Now, like all programmers who love what they do, I have an urge to reduce the amount of drudgery and repetitive work in my life with automation ;). In addition, we both felt that a free tool to do such a transliteration would be useful for those who work in this field. And so, we decided to work on a website to convert from Devanagari (Hindi & Marathi) to Bharati Braille.

Now, after tons of research and design/coding work, we are proud to announce the first release of our Devanagari to Bharati Braille converter! You can read more about the converter here, and download the source code on Github.

If you know anyone who might find this useful, please tell them about it!

Thursday, December 6, 2012

Recording VoIP calls using pulseaudio and avconv

For ages, I've wanted an option in Skype or Empathy to record my video and voice calls1. Text is logged constantly because it doesn't cost much in the form of resources, but voice and video are harder.

In lieu of integrated support inside Empathy, and also because I mostly use Skype (for various reasons), the workaround I have is to do an X11 screen grab and encode it to a file. This is not hard at all. A cursory glance at the man page of avconv will tell you how to do it:

avconv -s:v [screen-size] -f x11grab -i "$DISPLAY" output_file.mkv

[screen-size] is in the form of 1366x768 (Width x Height), etc, and you can extend this to record audio by passing the -f pulse -i default flags to avconv2but that's not quite right, is it? Those flags will only record your own voice! You want to record both your own voice and the voices of the people you're talking to. As far as I know, avconv cannot record from multiple audio sources, and hence we must use Pulseaudio to combine all the voices into a single audio source!

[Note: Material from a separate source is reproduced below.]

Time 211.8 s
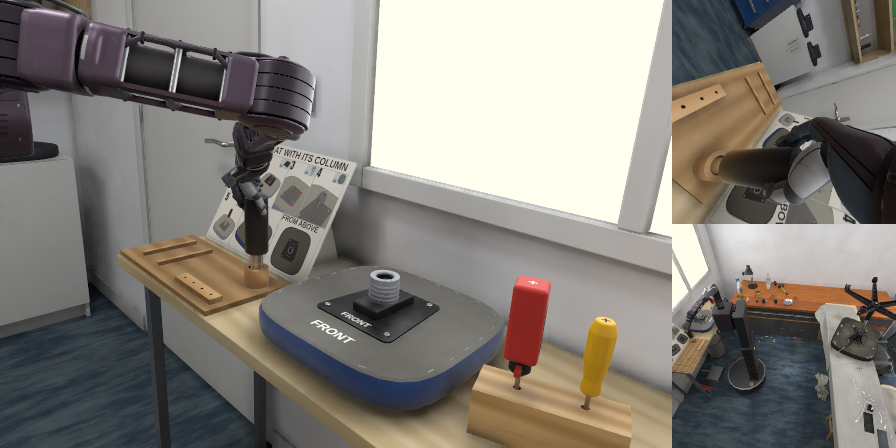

As a side note, I really love Pulseaudio for the very flexible way in which you can manipulate audio streams. I'm baffled by the prevailing sense of dislike that people have towards it! The level of script-level control you get with Pulseaudio is unparallelled compared to any other general-purpose audio server3. One would expect geeks to like such a tool—especially since all the old bugs with it are now fixed.

So, the aim is to take my voice coming in through the microphone, and the voices of everyone else coming out of my speakers, and mix them into one audio stream which can be passed to avconv, and encoded into the video file. In technical terms, the voice coming in from the microphone is exposed as an audio source, and the audio for the speakers is going to an audio sink. Pulseaudio allows applications to listen to the audio going into a sink through a monitor source. So in effect, every sink also has a source attached to it. This will be very useful in just a minute.

The work now boils down to combining two sources together into one single source for avconv. Now, apparently, there's a Pulseaudio module to combine sinks but there isn't any in-built module to combine sources. So we route both the sources to a module-null-sink, and then monitor it! That's it.

pactl load-module module-null-sink sink_name=combined
pactl load-module module-loopback sink=combined source=[voip-source-id]
pactl load-module module-loopback sink=combined source=[mic-source-id]
avconv -s:v [screen-size" -f x11grab -i "$DISPLAY" -f pulse -i combined.monitor output_file.mkv

Here's a script that does this and more (it also does auto setup and cleanup). Run it, and it should Just Work™.


1. It goes without saying that doing so is a breach of the general expectation of privacy, and must be done with the consent of all parties involved. In some countries, not getting consent may even be illegal.
2. If you don't use Pulseaudio, see the man page of avconv for other options, and stop reading now. The cool stuff requires Pulseaudio. :)
3. I don't count JACK as a general-purpose audio system. It's specialized for a unique pro-audio use case.